Operating System - OpenVMS
1748205 Members
4641 Online
108759 Solutions
New Discussion

Re: A COM process on OpenVMS guests

 

Re: A COM process on OpenVMS guests

Yes. Hoff,

 

The cases have already been reported to HP for some time, investigated by HP-UX and the Lab according to HP. Now the OpenVMS teams are involved as well.

 

We have installed a third UNOF patch for the HPVM after these crashes. I feeled a bit embarrassed when opened this post,  because I think there could also be UNOF support in the communities, at least the valuable inputs. "Two heads are better than one."

 

Volker,

 

The host blade has only one cpu of 4 cores.
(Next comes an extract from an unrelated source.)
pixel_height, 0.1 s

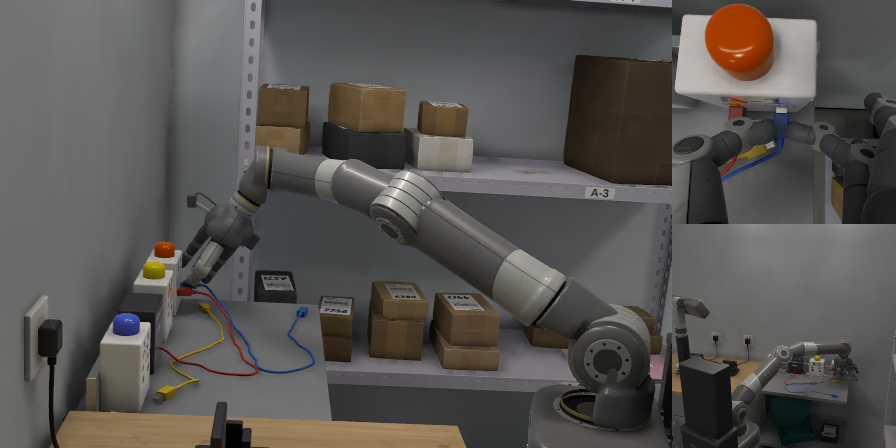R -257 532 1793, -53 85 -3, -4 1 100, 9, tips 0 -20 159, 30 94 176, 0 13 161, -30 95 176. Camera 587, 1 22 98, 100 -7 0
I found the guest runs and crashes on a random core on which it starts.

 

#top
System: ITSEELM-                                      Fri Mar 23 05:07:07 2012
Load averages: 0.50, 0.45, 0.36
203 processes: 127 sleeping, 76 running
Cpu states:
CPU   LOAD   USER   NICE    SYS   IDLE  BLOCK  SWAIT   INTR   SSYS
 0    0.64   0.0%   0.0%  59.8%  40.2%   0.0%   0.0%   0.0%   0.0%
 1    0.21   0.0%   0.0%   3.2%  96.8%   0.0%   0.0%   0.0%   0.0%
 2    0.52   0.0%   0.0%  16.2%  83.8%   0.0%   0.0%   0.0%   0.0%
 3    0.64   0.2%   0.0%  85.6%  14.2%   0.0%   0.0%   0.0%   0.0%
---   ----  -----  -----  -----  -----  -----  -----  -----  -----
avg   0.50   0.0%   0.0%  41.2%  58.8%   0.0%   0.0%   0.0%   0.0%

System Page Size: 4Kbytes
Memory: 32473240K (32211056K) real, 34537852K (33776996K) virtual, 55907024K fre
e  Page# 1/23

CPU TTY  PID USERNAME PRI NI   SIZE    RES STATE    TIME %WCPU  %CPU COMMAND
 3   ?  3949 root     152 20  3253M  3151M run    105:52 82.10 81.95 hpvmapp   <-guest process
 3   ?  3829 root     152 20  3253M  3151M run     96:28 20.33 20.30 hpvmapp
 2   ?  3863 root     152 20  3253M  3151M run     85:52  8.32  8.31 hpvmapp
 2   ?  4039 root     152 20  3253M  3151M run    150:12  7.63  7.61 hpvmapp
 1   ?  3893 root     152 20  3253M  3151M run    121:31  7.03  7.02 hpvmapp
 0   ?  3930 root     152 20  3253M  3151M run     67:21  4.04  4.03 hpvmapp


#machinfo

CPU info:
  1 Intel(R)  Itanium(R)  Processor 9340 (1.6 GHz, 20 MB)
          4.79 GT/s QPI, CPU version E0
          4 logical processors (4 per socket)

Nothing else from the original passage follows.